Send Nudes
I spoke with alex on the phone
Rolled onto my stomach with my
Feet erect
They were bouncing involuntarily
rhythmically a spring bed
We hadn’t chatted like that for a while
But it’s relieving to slip into a warm drawn
Near ten year friendship bath
After dubbord’s Lonely crowds really stuck
The phrase stuck To proof in New York City
faces hustling each on their own path their own map
I start washing with his cocoa butter voice
move to a commune with me
In California we’ll live in the woods
“I don’t think I could” something about avoiding hippies and not the people for me joking the honesty so as not to offend
What’re you saying, woman?!
That woman It stuck it stuck to me
that woman
That derogatory woman
We continued to laugh and I act
Like it rolled off my back because it had a thousand times before
I head to bed really off
confused
I don’t know what was wrong or what
Put me in a mood
well i know the familiar
feeling of being a derogatory thing
but I haven’t been derogatory in a while
I said nothing
disappointed in myself
Send nudes
NUDES
SEND NUDES
lemme see those titties
Another man from home had finished
a sentence with woman! Earlier that week
after a week of silence
I explained to alex how i felt his disrespect for women all over right then
When he used that derogatory word so casually
And then got mad when I said
he couldn’t stay with me
I twisted the mood positively at the end
Habitually, to not to offend “I’m so lucky I don’t feel like that anymore and now I can sense the nuance in tone, dissonant degree of regional belief”
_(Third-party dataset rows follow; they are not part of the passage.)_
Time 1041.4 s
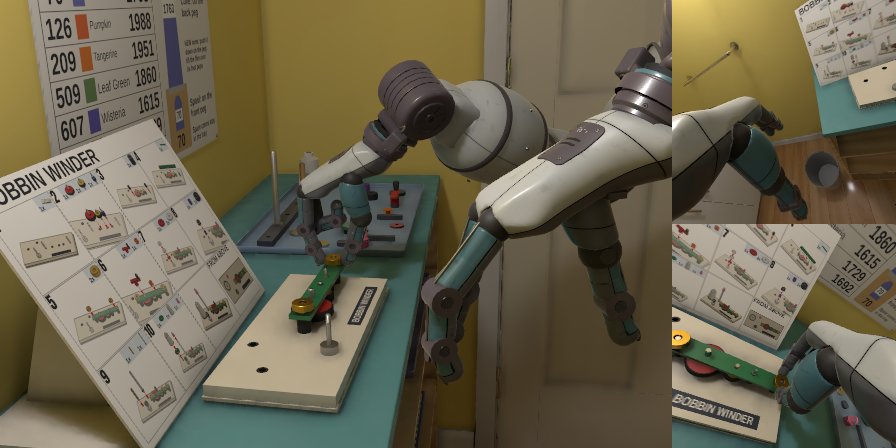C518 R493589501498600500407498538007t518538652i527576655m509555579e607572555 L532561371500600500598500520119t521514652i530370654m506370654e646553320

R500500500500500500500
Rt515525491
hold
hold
I was hesitantly materializing my own fragility so I didn’t feel weak
So he could understand my discomfort
I didn’t want to change him
I didn’t think I had a right
Nor was I mad, he asked
I had faith like I do in all my friends
That he’d reply with empathy
Without accounting for the other side of this coin
It’s there 100% of the time and faith is always naive
Predictably, a mans fragility shattered my delusion
and I threw my hands up once again.
I tried to reason calmly with a threatened animal
but he backed himself into a corner
Like a woman’s discomfort is a trap
It’s my pain and he called all hands on deck
Its my pain and I’m being patient with him
Its my pain and
my patience met full defense
I gave him my grievances
he lit them up and threw them back
Block contact
I don’t need toxicity and there’s a shortcut for that
Then he came to the city
and I came to his dinner from the rain
I sat and raved about the film I’d just seen at a queer poc festival
Blaire and Olivia, amazing
Then I let him stay in my bed.
He eventually left but I’m left with the feeling of his Dick on my back
His cocoa butter voice placating me
Into a play dead sort of sleep uncomfortable as fuck
While he rubs it on me
I endured what no woman deserves
But will endure to not stir the beast.